Yes we canuts ! (worst.joke.ever)

C’est par une froide nuit après-midi (c’est vrai que le soleil se couche drôlement tôt ma bonne dame) d’hiver ou il faisait au moins 15 degrés (non mais sérieusement, c’est l’hiver ?) que je me allée voir un film français.

Un vrai film français en plus, pas un fake comme « Or Noir » avec des acteurs américano-hispano-anglo-indhous produit par des pétrodollars, non, un AUTHENTIQUE long métrage hexagonal (c’est une figure de style, un film hexagonal, jamais ça passe dans un projecteur. Vous êtes vraiment cons dès fois).

« Mais tu es folle ! Tu sais ce que tu risques à aller voir un film français ?« 

Ouais, de perdre 8 euros et quelques kopeks dans l’opération, ainsi que deux heures de la vie. J’en prends des risques tout de même pour l’amour du Septième Art, j’vous f’rais dire.

Des risques certes, mais des risques calculés, parce qu’il faut pas être masochiste non plus, et tenter sa chance devant « L’Art d’Aimer », ou « 17 Filles ». Non, quand tu vas voir un film français, tu te dois de t’imposer une certaine limite :
-pas d’héritiers de la Nouvelle Vague.
-pas de films tournés avec un appareil photo.
-pas de scénario basé sur les déboires d’un trentenaire parisien déprimant dans un appart de 110 m2 du 7è arrondissement sur fond de triangle amoureux et de chansons de Thomas Dutronc.

De façon générale, si je peux vous donner un bon conseil, essayer d’aller voir un film français que Le Cercle aurait détesté.

Alors moi, sur le papier, « Les Lyonnais », je ne savais pas trop de quoi ça parlait, vu que jamais DE MA VIE, je n’avais entendu parler du gang des Lyonnais.
Il faut dire que les truands me passionnent grave, encore plus les truands lyonnais. Sérieux, qu’est ce que tu peux bien avoir à truander à Lyon à part des charcuteries où tirer de la rosette et te planquer après dans des trabouls pour échapper à la maréchaussée locale, pas franchement efficace si j’en crois les capacités de roxxor du plus célèbre des policiers de la capitale des Gaules :

Ah bah pour sur, ça s’annonçait dantesque le truc. Film français. En plus.

Mais réalisé par Olivier Marchal, ce qui provoque chez moi regain d’attention. Et à raison parce que « Les Lyonnais » s’avère un film redoutable, qui te chope à la gorge et ne te lâche plus pendant une heure et demie et quelques, sans un bout de gras qui dépasse (à part la brioche TITANESQUE que se traine Gérard Lanvin, mais c’est une autre histoire), à coup d’un montage propre, net, d’un scénario avare de dialogue mais lourd de sens, et d’une réalisation qui sait parfaitement ce qu’elle fait et ce qu’elle dit.

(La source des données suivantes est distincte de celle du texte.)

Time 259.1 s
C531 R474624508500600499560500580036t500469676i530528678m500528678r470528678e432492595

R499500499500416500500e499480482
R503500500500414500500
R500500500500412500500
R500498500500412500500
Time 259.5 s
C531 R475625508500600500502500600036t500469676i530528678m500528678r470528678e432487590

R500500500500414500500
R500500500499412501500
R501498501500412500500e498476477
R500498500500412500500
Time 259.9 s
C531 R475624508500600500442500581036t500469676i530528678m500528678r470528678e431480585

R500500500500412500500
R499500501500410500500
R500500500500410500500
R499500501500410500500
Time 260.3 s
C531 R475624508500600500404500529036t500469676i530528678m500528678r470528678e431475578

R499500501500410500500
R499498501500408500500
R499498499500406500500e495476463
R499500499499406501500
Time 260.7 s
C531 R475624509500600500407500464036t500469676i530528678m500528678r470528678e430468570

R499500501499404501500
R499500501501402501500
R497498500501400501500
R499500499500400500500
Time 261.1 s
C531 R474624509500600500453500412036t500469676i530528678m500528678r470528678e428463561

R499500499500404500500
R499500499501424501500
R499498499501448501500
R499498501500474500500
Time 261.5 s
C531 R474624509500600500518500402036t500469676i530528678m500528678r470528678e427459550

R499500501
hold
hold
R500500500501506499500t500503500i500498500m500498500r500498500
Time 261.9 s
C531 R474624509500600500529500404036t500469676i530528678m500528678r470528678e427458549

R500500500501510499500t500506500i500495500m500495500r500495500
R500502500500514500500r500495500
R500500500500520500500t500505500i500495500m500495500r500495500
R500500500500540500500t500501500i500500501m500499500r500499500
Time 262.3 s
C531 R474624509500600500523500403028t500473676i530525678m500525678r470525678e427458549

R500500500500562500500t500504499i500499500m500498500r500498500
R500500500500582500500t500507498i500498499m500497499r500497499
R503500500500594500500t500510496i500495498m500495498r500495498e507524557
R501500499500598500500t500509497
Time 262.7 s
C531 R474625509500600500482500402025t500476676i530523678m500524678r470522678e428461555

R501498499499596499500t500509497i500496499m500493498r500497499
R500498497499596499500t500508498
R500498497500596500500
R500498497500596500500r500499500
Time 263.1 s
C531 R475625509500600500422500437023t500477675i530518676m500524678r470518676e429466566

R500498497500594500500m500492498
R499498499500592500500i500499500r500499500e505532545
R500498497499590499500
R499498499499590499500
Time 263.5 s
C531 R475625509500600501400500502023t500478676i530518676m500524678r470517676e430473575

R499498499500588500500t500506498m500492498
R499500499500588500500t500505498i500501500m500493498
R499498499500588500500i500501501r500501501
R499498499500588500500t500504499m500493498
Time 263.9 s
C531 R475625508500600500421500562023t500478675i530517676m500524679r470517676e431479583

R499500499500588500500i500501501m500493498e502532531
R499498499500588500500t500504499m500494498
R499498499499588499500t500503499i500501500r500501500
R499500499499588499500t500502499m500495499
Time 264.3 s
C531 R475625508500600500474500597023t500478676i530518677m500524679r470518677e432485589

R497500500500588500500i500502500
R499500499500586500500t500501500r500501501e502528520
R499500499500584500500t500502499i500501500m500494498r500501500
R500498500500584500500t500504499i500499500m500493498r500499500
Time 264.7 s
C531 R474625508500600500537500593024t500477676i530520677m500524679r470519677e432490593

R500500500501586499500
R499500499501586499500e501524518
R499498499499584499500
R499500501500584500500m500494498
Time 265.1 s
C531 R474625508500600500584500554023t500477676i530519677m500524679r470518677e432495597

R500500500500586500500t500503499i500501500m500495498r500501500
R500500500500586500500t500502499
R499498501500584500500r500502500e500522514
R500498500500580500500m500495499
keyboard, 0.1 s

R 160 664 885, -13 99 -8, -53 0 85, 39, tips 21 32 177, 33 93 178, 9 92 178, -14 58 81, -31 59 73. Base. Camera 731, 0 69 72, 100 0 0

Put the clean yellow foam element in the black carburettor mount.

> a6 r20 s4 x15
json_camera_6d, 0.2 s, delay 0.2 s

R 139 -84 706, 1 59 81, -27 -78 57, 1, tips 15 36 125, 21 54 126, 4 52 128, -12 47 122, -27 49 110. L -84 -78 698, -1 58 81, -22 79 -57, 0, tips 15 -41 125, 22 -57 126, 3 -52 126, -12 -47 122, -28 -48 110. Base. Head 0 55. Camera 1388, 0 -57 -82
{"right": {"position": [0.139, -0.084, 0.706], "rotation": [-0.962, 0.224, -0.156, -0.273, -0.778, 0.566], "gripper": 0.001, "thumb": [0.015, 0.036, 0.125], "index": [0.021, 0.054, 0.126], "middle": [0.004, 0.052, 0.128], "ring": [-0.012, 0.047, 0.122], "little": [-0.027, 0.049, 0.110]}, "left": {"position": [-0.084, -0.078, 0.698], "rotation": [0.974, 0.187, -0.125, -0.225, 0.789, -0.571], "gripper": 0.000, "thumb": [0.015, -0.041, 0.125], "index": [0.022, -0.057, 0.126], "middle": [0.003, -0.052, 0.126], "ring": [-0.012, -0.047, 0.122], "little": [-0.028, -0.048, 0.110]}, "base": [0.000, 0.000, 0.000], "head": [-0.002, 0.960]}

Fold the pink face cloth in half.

Là où je pensais un peu me trouver face à un festival de gun fight ou de close combat avec Gérard Lanvin qui éclate la tête de Tcheky Karyo sur un métier à tisser à la Croix Rousse, j’ai découvert un film jouant davantage sur les ambiances. Les braquages ou l’action se déroulent en général hors champ, ou sont plus évoqués que montrés. Marchal s’intéresse aux intervalles, aux calmes entre les tempêtes, s’appuyant sur des interprètes à même de soutenir des rôles quasi muets où tout doit passer dans un regard, un geste.


« I came here to drink milk and kick ass. I’ve just finished my milk. »

S’il n’y avait pas eu deux trois passages en shaky cam de mes deux, j’aurais presque jeté des bigorneaux sur l’écran dans une transe de délire enthousiaste engendrée par la surprise presque divine de voir qu’on peut encore faire un film 100% français d’une telle qualité, avec non de non, un scénario qui tient la route et un vrai projet de réalisation derrière. Un combo ultra rare.

Sur ce calibre d’un film court, énergique, dense, bourré ras la gueule de bonnes idées developpées jusqu’au bout, Marchal signe un excellent polar aux accents tragiques.


Un autre truc tragique : tout le film, on essaye de nous faire croire que le mec au milieu c’est Gérard Lanvin jeune. roflcopter.

Bon alors c’est sûr qu’un film pareil, peuplés de vieux acteurs trimballant des pastèques gigantesques sous leurs blousons de cuir, ça ne risque pas trop de plaire aux bobos de la Rive Gauche, mais que voulez-vous, ainsi va la vie, ces gens là sont condamnés à mourir d’ennui devant des film de Christophe Honoré avec Louis Garel. J’y peux rien.